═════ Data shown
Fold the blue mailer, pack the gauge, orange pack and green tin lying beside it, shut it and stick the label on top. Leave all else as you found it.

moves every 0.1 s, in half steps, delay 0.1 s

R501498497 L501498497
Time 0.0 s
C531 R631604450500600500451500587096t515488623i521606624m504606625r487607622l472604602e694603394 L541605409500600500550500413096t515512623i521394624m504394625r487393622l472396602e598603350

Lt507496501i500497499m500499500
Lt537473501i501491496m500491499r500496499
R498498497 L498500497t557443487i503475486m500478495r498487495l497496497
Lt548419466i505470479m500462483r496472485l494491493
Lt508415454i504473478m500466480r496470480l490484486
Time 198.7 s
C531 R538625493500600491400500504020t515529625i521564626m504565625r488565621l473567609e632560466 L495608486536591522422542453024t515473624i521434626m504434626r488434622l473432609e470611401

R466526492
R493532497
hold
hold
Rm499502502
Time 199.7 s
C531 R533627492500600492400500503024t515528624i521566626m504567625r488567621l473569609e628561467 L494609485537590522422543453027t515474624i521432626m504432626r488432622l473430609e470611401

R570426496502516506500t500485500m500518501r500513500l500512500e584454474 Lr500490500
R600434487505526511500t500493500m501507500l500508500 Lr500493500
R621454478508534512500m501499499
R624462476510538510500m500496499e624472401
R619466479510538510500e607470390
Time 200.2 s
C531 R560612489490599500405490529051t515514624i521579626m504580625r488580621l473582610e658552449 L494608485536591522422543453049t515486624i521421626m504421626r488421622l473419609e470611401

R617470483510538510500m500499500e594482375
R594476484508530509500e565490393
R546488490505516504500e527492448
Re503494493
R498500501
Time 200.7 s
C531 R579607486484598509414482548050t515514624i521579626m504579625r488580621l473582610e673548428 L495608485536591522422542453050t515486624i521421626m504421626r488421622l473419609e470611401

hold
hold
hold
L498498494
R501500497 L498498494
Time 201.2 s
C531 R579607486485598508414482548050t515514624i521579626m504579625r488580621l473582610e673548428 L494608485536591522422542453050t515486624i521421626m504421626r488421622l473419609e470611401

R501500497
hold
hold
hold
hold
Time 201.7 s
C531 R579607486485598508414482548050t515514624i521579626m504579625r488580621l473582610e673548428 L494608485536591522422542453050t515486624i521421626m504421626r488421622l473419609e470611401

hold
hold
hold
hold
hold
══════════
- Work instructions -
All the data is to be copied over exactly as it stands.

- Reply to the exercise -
Fold the blue mailer, pack the gauge, orange pack and green tin lying beside it, shut it and stick the label on top. Leave all else as you found it.

moves every 0.1 s, in half steps, delay 0.1 s

R501498497 L501498497
Time 0.0 s
C531 R631604450500600500451500587096t515488623i521606624m504606625r487607622l472604602e694603394 L541605409500600500550500413096t515512623i521394624m504394625r487393622l472396602e598603350

Lt507496501i500497499m500499500
Lt537473501i501491496m500491499r500496499
R498498497 L498500497t557443487i503475486m500478495r498487495l497496497
Lt548419466i505470479m500462483r496472485l494491493
Lt508415454i504473478m500466480r496470480l490484486
Time 198.7 s
C531 R538625493500600491400500504020t515529625i521564626m504565625r488565621l473567609e632560466 L495608486536591522422542453024t515473624i521434626m504434626r488434622l473432609e470611401

R466526492
R493532497
hold
hold
Rm499502502
Time 199.7 s
C531 R533627492500600492400500503024t515528624i521566626m504567625r488567621l473569609e628561467 L494609485537590522422543453027t515474624i521432626m504432626r488432622l473430609e470611401

R570426496502516506500t500485500m500518501r500513500l500512500e584454474 Lr500490500
R600434487505526511500t500493500m501507500l500508500 Lr500493500
R621454478508534512500m501499499
R624462476510538510500m500496499e624472401
R619466479510538510500e607470390
Time 200.2 s
C531 R560612489490599500405490529051t515514624i521579626m504580625r488580621l473582610e658552449 L494608485536591522422543453049t515486624i521421626m504421626r488421622l473419609e470611401

R617470483510538510500m500499500e594482375
R594476484508530509500e565490393
R546488490505516504500e527492448
Re503494493
R498500501
Time 200.7 s
C531 R579607486484598509414482548050t515514624i521579626m504579625r488580621l473582610e673548428 L495608485536591522422542453050t515486624i521421626m504421626r488421622l473419609e470611401

hold
hold
hold
L498498494
R501500497 L498498494
Time 201.2 s
C531 R579607486485598508414482548050t515514624i521579626m504579625r488580621l473582610e673548428 L494608485536591522422542453050t515486624i521421626m504421626r488421622l473419609e470611401

R501500497
hold
hold
hold
hold
Time 201.7 s
C531 R579607486485598508414482548050t515514624i521579626m504579625r488580621l473582610e673548428 L494608485536591522422542453050t515486624i521421626m504421626r488421622l473419609e470611401

hold
hold
hold
hold
hold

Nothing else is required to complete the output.